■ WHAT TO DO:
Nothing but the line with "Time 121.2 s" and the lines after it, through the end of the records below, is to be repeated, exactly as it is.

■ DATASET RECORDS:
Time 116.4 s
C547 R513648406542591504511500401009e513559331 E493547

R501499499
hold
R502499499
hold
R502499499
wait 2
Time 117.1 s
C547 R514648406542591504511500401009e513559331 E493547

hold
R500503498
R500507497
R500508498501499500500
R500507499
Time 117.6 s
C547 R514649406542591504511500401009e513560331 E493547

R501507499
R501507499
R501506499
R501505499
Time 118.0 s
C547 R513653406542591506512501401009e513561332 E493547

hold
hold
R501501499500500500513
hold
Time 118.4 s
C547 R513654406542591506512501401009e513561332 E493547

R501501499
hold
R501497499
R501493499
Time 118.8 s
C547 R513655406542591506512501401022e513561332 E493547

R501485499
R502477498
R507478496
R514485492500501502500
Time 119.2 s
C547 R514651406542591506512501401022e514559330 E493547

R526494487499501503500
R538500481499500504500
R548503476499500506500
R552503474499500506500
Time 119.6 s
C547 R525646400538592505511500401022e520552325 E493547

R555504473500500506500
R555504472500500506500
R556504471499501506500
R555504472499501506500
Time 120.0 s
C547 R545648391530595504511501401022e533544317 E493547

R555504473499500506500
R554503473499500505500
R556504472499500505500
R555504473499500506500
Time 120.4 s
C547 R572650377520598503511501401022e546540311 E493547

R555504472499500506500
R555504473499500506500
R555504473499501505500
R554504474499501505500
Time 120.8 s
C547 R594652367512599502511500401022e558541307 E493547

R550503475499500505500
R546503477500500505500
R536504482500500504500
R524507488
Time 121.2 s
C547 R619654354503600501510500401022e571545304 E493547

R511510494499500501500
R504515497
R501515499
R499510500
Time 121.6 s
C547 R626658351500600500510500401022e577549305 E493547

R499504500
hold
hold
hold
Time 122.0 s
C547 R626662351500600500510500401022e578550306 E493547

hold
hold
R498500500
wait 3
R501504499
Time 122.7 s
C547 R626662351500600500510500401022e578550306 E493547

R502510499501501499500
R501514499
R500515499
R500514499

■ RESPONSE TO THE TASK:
Time 121.2 s
C547 R619654354503600501510500401022e571545304 E493547

R511510494499500501500
R504515497
R501515499
R499510500
Time 121.6 s
C547 R626658351500600500510500401022e577549305 E493547

R499504500
hold
hold
hold
Time 122.0 s
C547 R626662351500600500510500401022e578550306 E493547

hold
hold
R498500500
wait 3
R501504499
Time 122.7 s
C547 R626662351500600500510500401022e578550306 E493547

R502510499501501499500
R501514499
R500515499
R500514499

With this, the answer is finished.